Модести нетерпеливо дернула его за рукав.

— Отлично. Но у тебя не было заснеженных деревьев и сугробов. Хватит мучить меня, Вилли. Рассказывай все по порядку!

— Ладно. Только снег там как раз был, другое дело, что ты его не видела.

— Но снега ведь в тех горах начинаются выше, разве нет?

— Ты права. Но за два дня до этого случился обильный снегопад. Помнишь снежные полосы на склонах? Ну так вот… — Вилли осекся. — Нет, лучше я действительно расскажу все по порядку. До того момента, как я выскользнул из смирительной рубашки, я был слишком занят, чтоб испугаться. Я пытался удавить Джако или захватить его с собой в полет. Но когда я полетел вниз, то, признаться, крепко струхнул. — Вилли усмехнулся. — У меня аж ноги побледнели, Принцесса. Короче, когда я начал падать, что изловчился и пошел головой вперед, а руки раскинул в стороны. Сам не знаю, как это вышло. Я был по-прежнему привязан к стулу и свободы действий у меня не было, но я все-таки принял такую позу — на всякий случай.

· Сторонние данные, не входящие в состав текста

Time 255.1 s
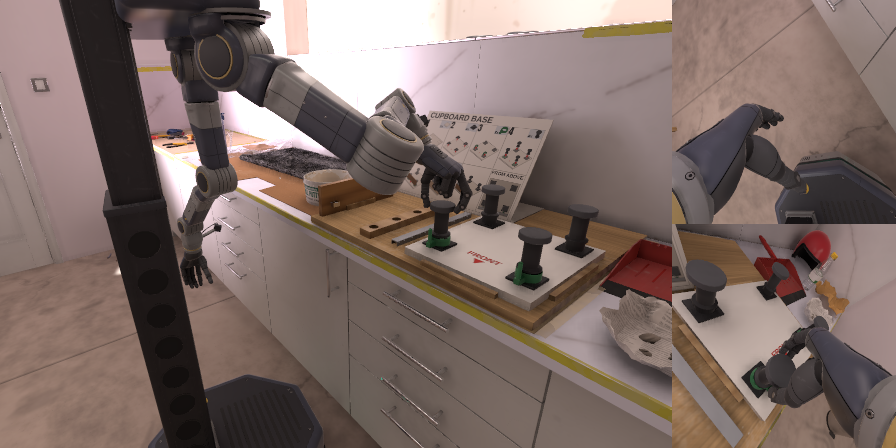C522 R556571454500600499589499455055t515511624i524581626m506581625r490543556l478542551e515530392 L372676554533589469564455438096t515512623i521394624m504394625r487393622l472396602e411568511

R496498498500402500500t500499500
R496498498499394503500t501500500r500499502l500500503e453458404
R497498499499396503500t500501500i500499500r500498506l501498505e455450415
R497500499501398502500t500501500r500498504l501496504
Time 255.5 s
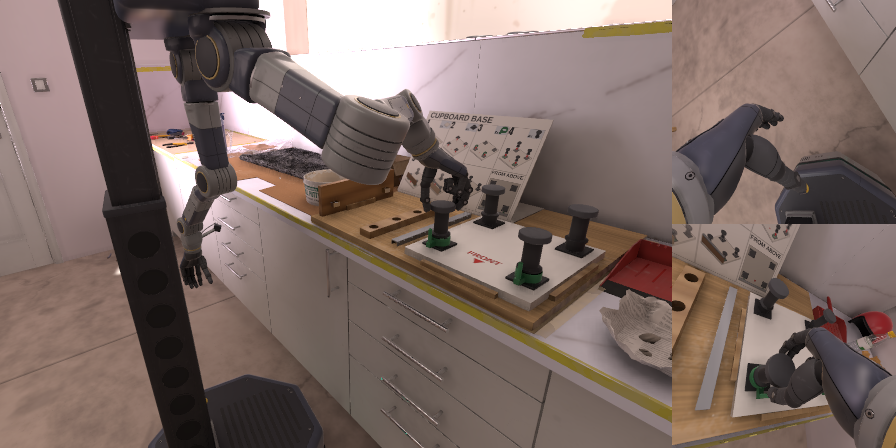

Модести сама нередко пользовалась такой позой, когда совершала затяжные прыжки с парашютом. Это позволяло перейти в почти горизонтальный полет. Иногда удавалось начать двигаться по горизонтали со скоростью сорок миль в час. Вилли между тем продолжал:

— Главное, я начал падать уже со скоростью двести миль в час, потому как выпал из самолета. Впереди я увидел заснеженный отрог горы и решил постараться миновать его, прежде чем уж приземлиться раз и навсегда. Трудно сказать, почему я так решил. Наверное, потому что внизу были сплошные камни, и я надеялся, что на той стороне меня ждет подстилка помягче.

Модести почувствовала, как он пожал плечами, потом снова заговорил:

— Сам не знаю, на что я надеялся. Тогда я не видел никаких снежных заносов, но и двадцать футов снега было бы плохой подушкой. Но ты же сама знаешь, Принцесса, как это бывает. Всегда хочется думать, что вдруг все как-то образуется. Вдруг случится чудо. — Он помолчал и с удивлением в голосе добавил: — И знаешь, чудо в общем-то случилось. Я прошел над отрогом на высоте двести пятьдесят футов и на той стороне увидел…

— Снег?

— Не просто снег. Огромный нанос! Это поработал западный ветер. Такое скопление снега было только на восточных склонах, потому-то мы и не увидели его из самолета. Знаешь, как порой случается. Снегу выпало несколько дюймов, но ветер начинает сгребать его в гигантскую кучу. В основном, конечно, снег успел растаять накануне или таял теперь. Но там оказалась большая лощина, которая как раз шла вниз точно подо мной. Я летел прямо над ней.